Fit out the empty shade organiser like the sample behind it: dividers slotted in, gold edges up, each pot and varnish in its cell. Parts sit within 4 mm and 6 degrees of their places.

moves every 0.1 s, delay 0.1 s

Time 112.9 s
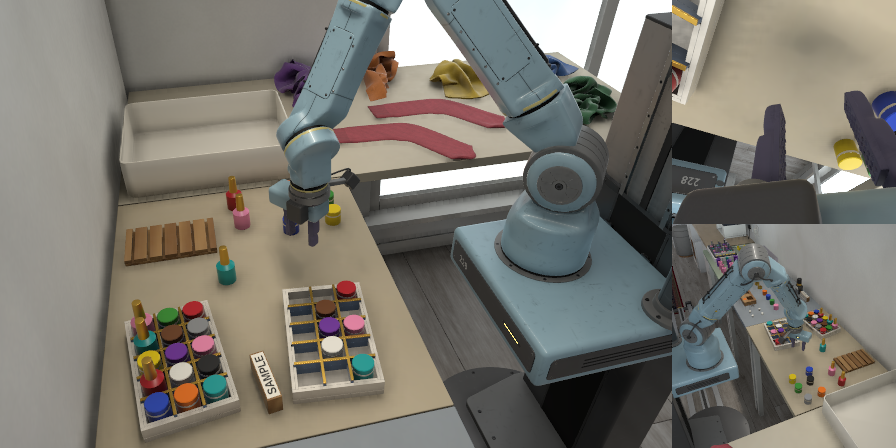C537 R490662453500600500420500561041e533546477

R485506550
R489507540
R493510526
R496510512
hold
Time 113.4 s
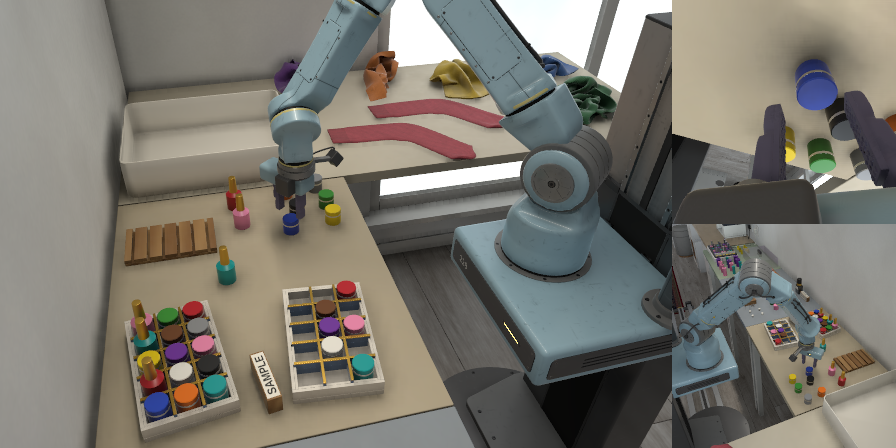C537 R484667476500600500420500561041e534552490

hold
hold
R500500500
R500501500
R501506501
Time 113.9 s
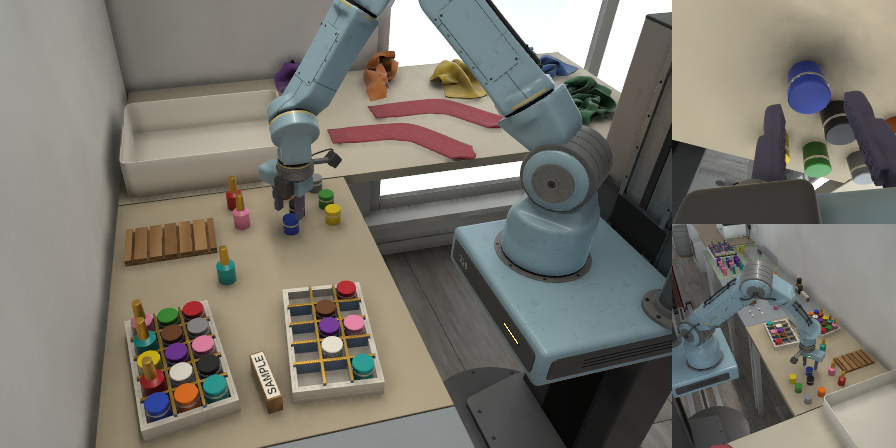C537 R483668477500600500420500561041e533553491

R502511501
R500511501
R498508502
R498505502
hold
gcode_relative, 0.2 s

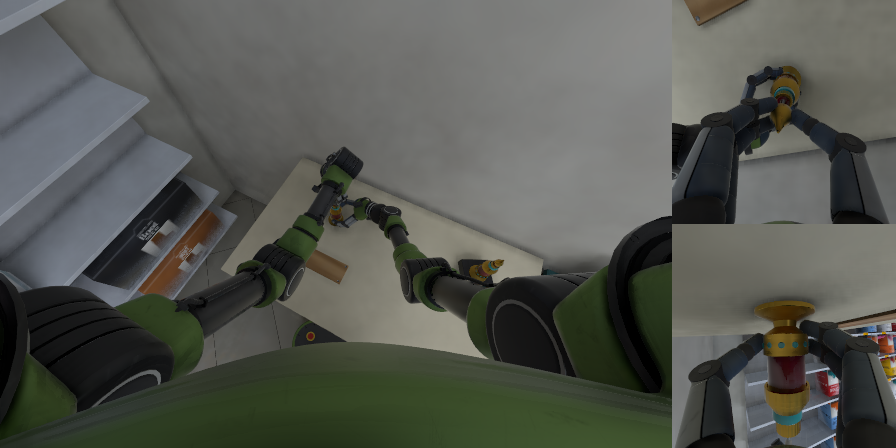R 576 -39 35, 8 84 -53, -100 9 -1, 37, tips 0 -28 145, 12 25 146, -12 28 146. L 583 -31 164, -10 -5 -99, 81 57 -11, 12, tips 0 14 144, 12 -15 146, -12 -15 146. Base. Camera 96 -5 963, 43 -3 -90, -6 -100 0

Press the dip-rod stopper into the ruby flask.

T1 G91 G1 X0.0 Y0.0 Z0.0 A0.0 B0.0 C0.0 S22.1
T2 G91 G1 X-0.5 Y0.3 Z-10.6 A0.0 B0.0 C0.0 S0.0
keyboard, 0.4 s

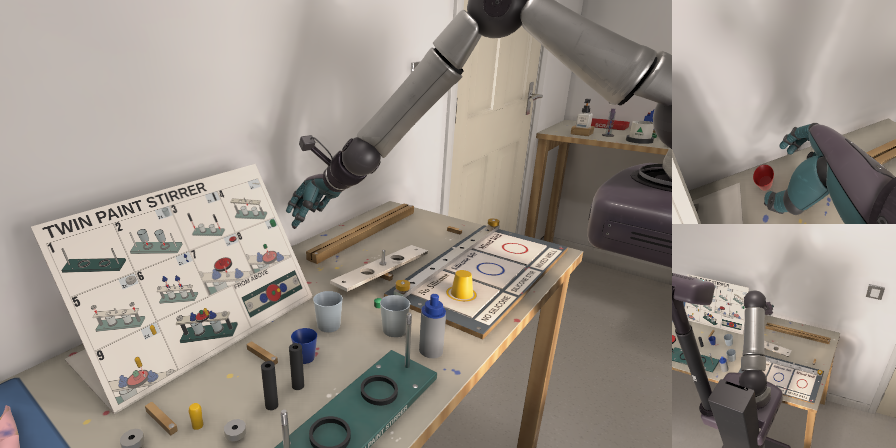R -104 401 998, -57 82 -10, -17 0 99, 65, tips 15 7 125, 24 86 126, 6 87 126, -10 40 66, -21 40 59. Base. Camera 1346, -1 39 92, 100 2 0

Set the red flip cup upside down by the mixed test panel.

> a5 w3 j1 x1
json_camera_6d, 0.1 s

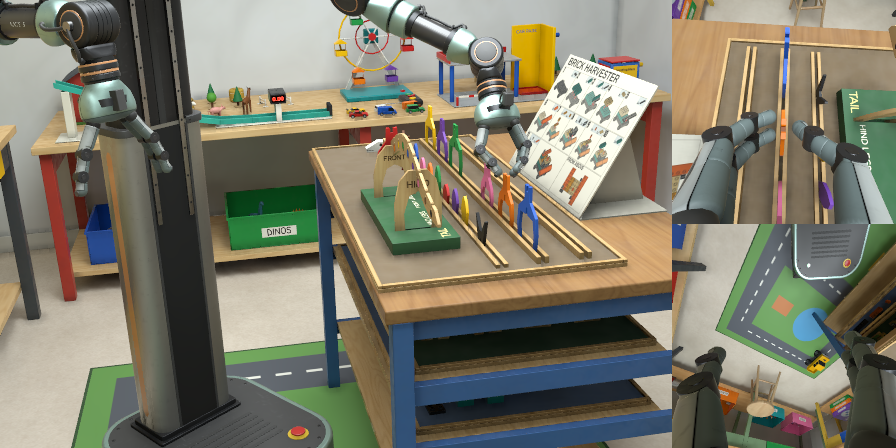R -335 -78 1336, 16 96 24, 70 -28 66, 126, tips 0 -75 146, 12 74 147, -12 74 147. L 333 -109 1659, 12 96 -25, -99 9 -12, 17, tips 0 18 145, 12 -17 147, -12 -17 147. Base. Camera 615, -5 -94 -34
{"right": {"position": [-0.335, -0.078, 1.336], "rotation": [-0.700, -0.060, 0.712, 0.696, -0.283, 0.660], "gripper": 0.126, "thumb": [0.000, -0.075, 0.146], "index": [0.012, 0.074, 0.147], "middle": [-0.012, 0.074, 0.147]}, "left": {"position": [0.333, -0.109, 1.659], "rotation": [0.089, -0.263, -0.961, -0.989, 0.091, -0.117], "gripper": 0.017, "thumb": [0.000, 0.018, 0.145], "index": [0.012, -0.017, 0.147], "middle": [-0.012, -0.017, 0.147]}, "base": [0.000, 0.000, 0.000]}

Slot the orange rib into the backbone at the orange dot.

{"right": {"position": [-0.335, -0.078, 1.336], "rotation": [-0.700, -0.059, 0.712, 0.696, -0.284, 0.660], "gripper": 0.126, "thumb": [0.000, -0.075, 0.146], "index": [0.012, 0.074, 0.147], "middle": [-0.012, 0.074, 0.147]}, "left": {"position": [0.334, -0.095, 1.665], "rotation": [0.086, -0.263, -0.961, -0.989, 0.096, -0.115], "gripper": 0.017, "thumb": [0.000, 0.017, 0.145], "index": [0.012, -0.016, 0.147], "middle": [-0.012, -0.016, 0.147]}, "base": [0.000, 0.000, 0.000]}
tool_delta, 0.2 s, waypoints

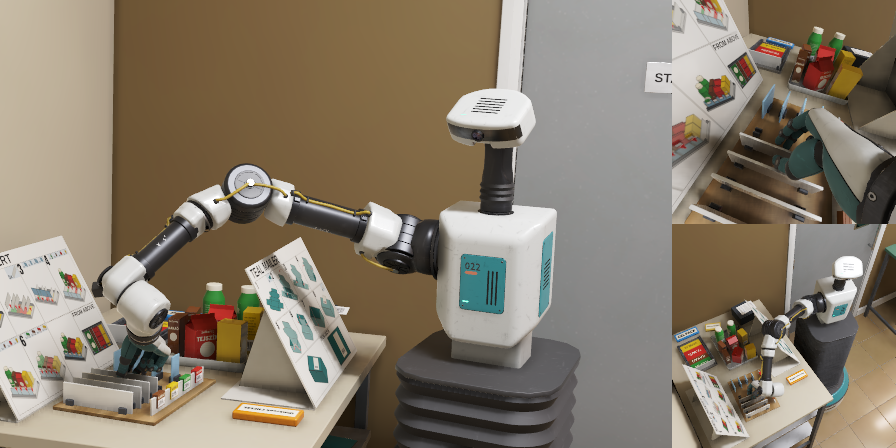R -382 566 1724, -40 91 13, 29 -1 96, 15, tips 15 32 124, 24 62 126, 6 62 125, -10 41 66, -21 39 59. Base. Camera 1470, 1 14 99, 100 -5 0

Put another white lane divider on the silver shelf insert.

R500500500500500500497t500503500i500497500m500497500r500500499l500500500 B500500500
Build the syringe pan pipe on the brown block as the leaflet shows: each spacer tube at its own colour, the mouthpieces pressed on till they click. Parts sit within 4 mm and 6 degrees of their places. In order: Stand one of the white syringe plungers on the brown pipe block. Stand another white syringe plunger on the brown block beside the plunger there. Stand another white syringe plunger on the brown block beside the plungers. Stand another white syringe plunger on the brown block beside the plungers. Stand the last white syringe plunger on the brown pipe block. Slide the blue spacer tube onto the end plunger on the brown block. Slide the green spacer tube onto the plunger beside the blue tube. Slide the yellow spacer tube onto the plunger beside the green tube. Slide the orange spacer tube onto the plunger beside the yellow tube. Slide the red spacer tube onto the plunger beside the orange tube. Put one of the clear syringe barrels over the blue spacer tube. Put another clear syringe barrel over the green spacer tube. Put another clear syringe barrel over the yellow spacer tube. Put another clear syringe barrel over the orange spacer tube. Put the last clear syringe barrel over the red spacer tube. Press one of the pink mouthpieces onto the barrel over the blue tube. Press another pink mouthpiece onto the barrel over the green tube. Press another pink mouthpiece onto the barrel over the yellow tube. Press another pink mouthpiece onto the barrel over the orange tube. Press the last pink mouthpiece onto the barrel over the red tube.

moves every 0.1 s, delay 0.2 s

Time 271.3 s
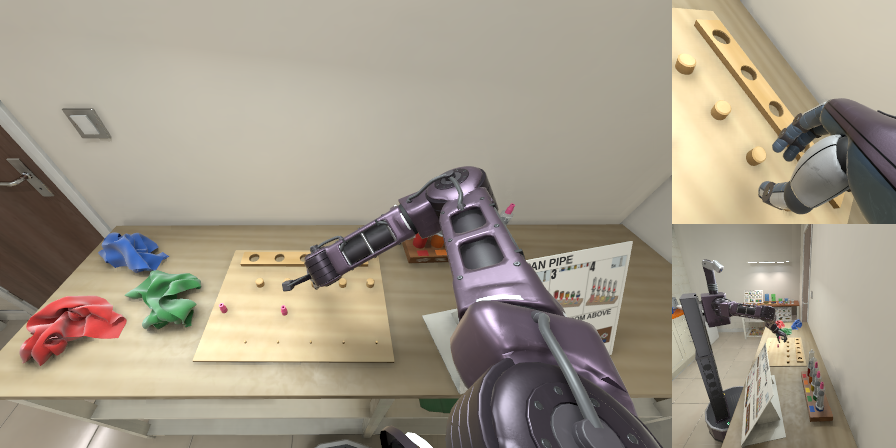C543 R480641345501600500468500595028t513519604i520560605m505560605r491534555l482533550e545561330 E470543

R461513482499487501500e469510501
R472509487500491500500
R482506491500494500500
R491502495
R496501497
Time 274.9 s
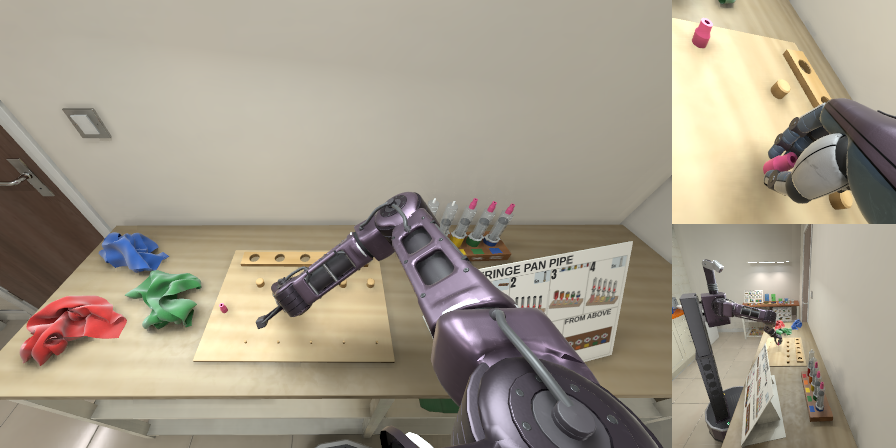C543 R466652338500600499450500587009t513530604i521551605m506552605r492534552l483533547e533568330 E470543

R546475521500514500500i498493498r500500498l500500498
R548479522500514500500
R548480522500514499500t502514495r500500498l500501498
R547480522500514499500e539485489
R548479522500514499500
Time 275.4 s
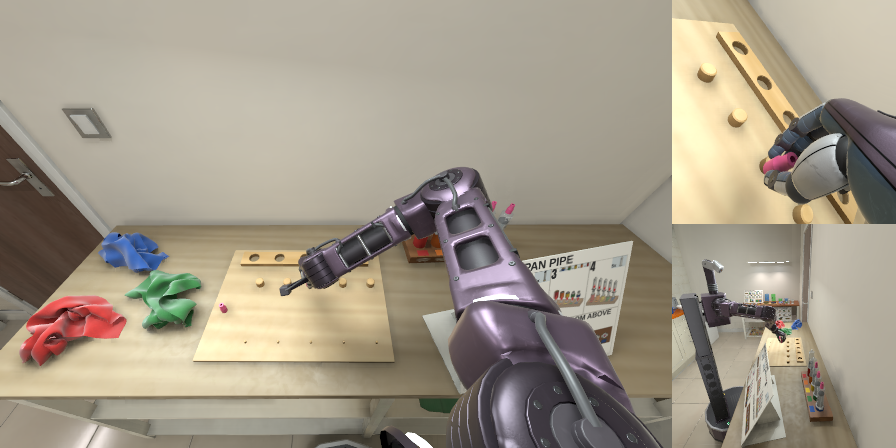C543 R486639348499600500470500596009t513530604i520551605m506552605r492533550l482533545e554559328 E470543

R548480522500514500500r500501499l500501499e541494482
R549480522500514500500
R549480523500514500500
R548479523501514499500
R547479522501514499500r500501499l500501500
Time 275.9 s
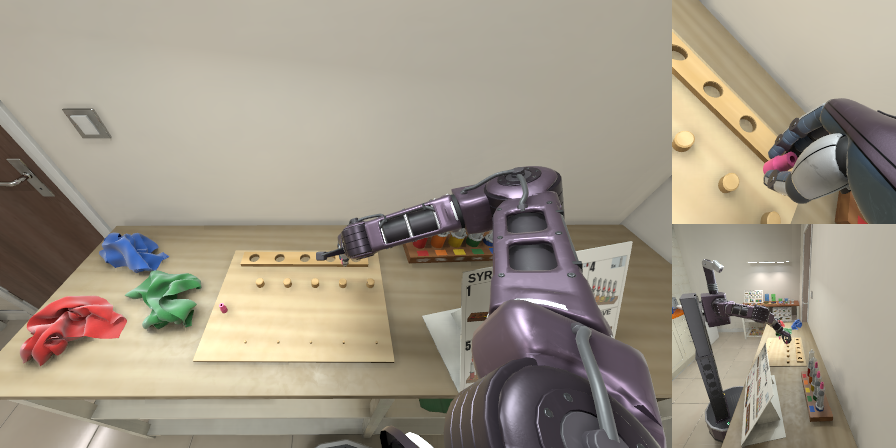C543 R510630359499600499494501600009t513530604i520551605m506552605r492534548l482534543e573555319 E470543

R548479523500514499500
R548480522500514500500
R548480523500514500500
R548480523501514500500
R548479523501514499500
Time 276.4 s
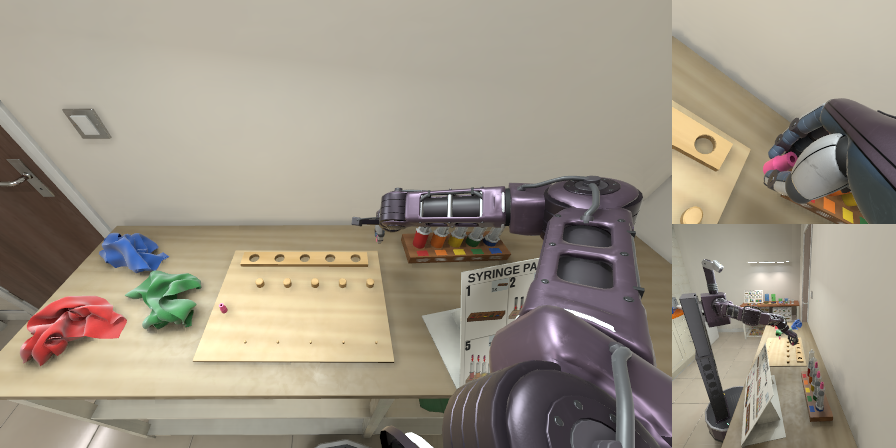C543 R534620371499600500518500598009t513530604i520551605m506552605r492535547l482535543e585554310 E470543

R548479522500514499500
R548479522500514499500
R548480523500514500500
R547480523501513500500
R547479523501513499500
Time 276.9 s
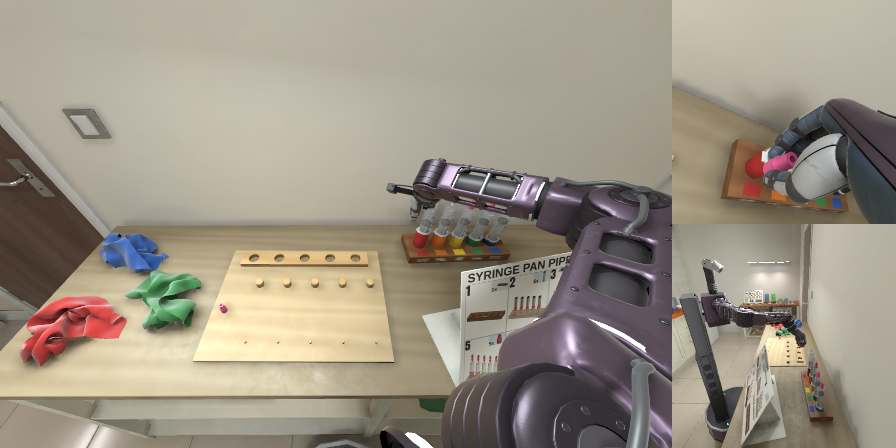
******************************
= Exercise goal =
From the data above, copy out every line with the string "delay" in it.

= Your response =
moves every 0.1 s, delay 0.1 s
moves every 0.1 s, delay 0.2 s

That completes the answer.